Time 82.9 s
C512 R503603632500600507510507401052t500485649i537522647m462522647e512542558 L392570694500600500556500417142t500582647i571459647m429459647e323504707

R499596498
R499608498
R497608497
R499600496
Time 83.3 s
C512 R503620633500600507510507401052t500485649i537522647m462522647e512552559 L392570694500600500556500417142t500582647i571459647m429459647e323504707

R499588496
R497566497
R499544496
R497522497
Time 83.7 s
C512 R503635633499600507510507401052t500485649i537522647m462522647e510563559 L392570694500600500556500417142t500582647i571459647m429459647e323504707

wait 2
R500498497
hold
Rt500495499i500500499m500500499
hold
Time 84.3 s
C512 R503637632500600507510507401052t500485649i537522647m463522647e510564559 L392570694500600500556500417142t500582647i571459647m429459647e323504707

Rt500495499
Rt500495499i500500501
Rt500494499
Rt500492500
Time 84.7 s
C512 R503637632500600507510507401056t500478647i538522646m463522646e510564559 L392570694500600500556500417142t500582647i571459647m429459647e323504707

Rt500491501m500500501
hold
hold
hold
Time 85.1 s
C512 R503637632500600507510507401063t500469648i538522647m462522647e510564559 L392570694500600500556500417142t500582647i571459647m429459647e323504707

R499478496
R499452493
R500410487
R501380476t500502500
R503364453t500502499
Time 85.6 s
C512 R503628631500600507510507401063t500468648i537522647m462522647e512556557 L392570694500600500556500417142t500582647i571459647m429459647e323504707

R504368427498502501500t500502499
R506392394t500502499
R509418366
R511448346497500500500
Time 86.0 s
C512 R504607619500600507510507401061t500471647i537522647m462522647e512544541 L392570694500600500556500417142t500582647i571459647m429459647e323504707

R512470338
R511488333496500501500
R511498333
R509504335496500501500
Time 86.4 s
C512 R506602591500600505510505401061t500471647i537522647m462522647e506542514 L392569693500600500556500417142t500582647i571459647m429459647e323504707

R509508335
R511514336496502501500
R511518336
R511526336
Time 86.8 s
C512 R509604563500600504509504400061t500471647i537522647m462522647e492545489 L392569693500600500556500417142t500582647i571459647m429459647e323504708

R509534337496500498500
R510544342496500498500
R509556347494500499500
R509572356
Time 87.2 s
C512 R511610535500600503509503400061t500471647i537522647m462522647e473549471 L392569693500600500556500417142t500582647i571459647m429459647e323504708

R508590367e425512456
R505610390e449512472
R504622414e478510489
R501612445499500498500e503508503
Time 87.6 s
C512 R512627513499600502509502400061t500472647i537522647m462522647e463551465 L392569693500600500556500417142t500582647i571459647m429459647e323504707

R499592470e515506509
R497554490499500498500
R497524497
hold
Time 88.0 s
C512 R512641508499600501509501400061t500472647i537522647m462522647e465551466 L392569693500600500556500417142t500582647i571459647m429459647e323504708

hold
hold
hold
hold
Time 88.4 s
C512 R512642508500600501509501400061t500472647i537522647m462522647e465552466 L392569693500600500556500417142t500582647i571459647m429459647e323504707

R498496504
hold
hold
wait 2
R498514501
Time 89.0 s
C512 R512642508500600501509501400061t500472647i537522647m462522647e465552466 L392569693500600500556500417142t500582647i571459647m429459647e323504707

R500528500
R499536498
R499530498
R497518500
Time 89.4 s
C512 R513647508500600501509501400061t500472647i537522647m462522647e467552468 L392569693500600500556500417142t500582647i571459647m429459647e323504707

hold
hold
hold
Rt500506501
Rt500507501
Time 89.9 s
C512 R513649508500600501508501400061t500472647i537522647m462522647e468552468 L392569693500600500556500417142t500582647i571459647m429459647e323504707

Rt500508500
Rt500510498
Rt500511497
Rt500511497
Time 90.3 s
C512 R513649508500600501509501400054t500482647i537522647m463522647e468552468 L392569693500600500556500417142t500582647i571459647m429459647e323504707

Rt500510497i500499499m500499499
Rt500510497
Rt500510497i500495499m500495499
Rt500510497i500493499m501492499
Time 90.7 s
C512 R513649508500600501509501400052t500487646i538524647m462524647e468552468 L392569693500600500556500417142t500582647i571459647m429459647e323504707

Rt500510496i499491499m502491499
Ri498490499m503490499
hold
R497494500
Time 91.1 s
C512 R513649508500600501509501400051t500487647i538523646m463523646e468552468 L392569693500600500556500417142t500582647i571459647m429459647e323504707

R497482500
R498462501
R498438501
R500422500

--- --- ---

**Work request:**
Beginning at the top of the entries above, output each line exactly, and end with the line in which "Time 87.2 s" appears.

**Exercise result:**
Time 82.9 s
C512 R503603632500600507510507401052t500485649i537522647m462522647e512542558 L392570694500600500556500417142t500582647i571459647m429459647e323504707

R499596498
R499608498
R497608497
R499600496
Time 83.3 s
C512 R503620633500600507510507401052t500485649i537522647m462522647e512552559 L392570694500600500556500417142t500582647i571459647m429459647e323504707

R499588496
R497566497
R499544496
R497522497
Time 83.7 s
C512 R503635633499600507510507401052t500485649i537522647m462522647e510563559 L392570694500600500556500417142t500582647i571459647m429459647e323504707

wait 2
R500498497
hold
Rt500495499i500500499m500500499
hold
Time 84.3 s
C512 R503637632500600507510507401052t500485649i537522647m463522647e510564559 L392570694500600500556500417142t500582647i571459647m429459647e323504707

Rt500495499
Rt500495499i500500501
Rt500494499
Rt500492500
Time 84.7 s
C512 R503637632500600507510507401056t500478647i538522646m463522646e510564559 L392570694500600500556500417142t500582647i571459647m429459647e323504707

Rt500491501m500500501
hold
hold
hold
Time 85.1 s
C512 R503637632500600507510507401063t500469648i538522647m462522647e510564559 L392570694500600500556500417142t500582647i571459647m429459647e323504707

R499478496
R499452493
R500410487
R501380476t500502500
R503364453t500502499
Time 85.6 s
C512 R503628631500600507510507401063t500468648i537522647m462522647e512556557 L392570694500600500556500417142t500582647i571459647m429459647e323504707

R504368427498502501500t500502499
R506392394t500502499
R509418366
R511448346497500500500
Time 86.0 s
C512 R504607619500600507510507401061t500471647i537522647m462522647e512544541 L392570694500600500556500417142t500582647i571459647m429459647e323504707

R512470338
R511488333496500501500
R511498333
R509504335496500501500
Time 86.4 s
C512 R506602591500600505510505401061t500471647i537522647m462522647e506542514 L392569693500600500556500417142t500582647i571459647m429459647e323504707

R509508335
R511514336496502501500
R511518336
R511526336
Time 86.8 s
C512 R509604563500600504509504400061t500471647i537522647m462522647e492545489 L392569693500600500556500417142t500582647i571459647m429459647e323504708

R509534337496500498500
R510544342496500498500
R509556347494500499500
R509572356
Time 87.2 s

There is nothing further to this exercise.